A notice in the Federal Register about last minute modifications that impact a previously announced advisory committee meeting cannot always be published quickly enough to provide timely notice.  Therefore, you should always check the agency’s Website and call the appropriate advisory committee hot line/phone line to learn about possible modifications before coming to the meeting.

FDA intends to make background material available to the public no later than 2 business days
before the meeting.  If FDA is unable to post the background material on its Web site prior to the meeting, the background material will be made publicly available at the location of the advisory committee meeting, and the background material will be posted on FDA’s Web site after the meeting.

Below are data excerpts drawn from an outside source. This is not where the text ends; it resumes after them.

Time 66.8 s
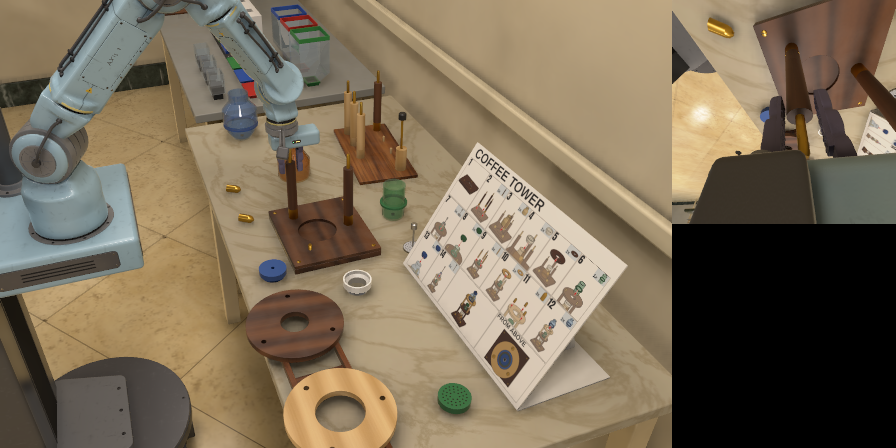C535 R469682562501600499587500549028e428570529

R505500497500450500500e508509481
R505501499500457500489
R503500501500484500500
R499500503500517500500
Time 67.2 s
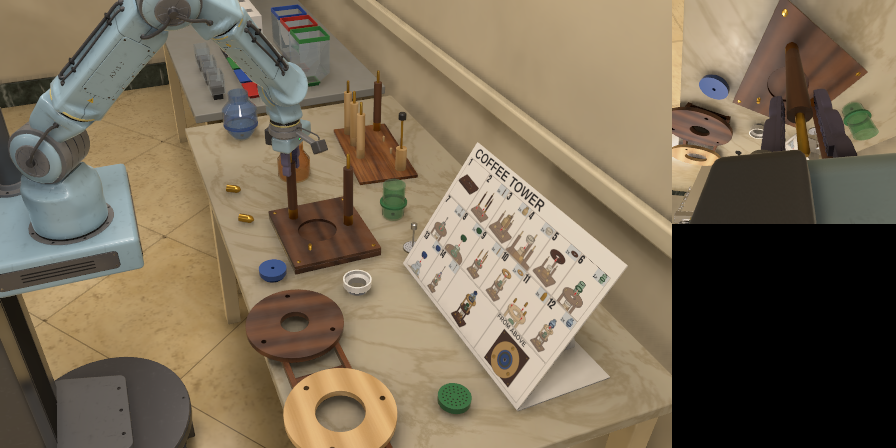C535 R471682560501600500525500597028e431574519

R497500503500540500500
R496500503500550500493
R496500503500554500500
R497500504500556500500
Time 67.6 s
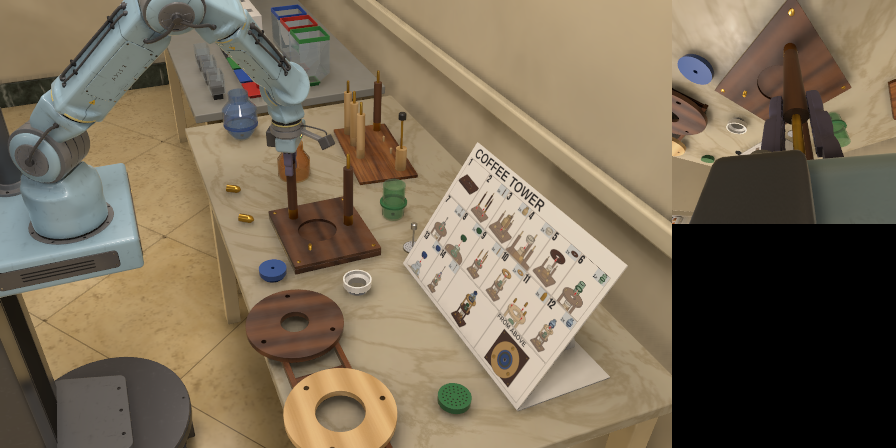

Persons attending FDA’s advisory committee meetings are advised that the agency is not responsible for providing access to electrical outlets.  FDA welcomes the attendance of the public at its advisory committee meetings and will make every effort to accommodate persons with physical disabilities or special needs.  If you require special accommodations due to a disability, please contact Caryn Cohen at least 7 days in advance of the meeting.  FDA is committed to the orderly conduct of its advisory committee meetings. 

Please visit our Web site at http://www.fda.gov/oc/advisory/default.htm for procedures on public conduct during advisory committee meetings.

Notice of this meeting is given under the Federal Advisory Committee Act (5 U.S.C. app.2).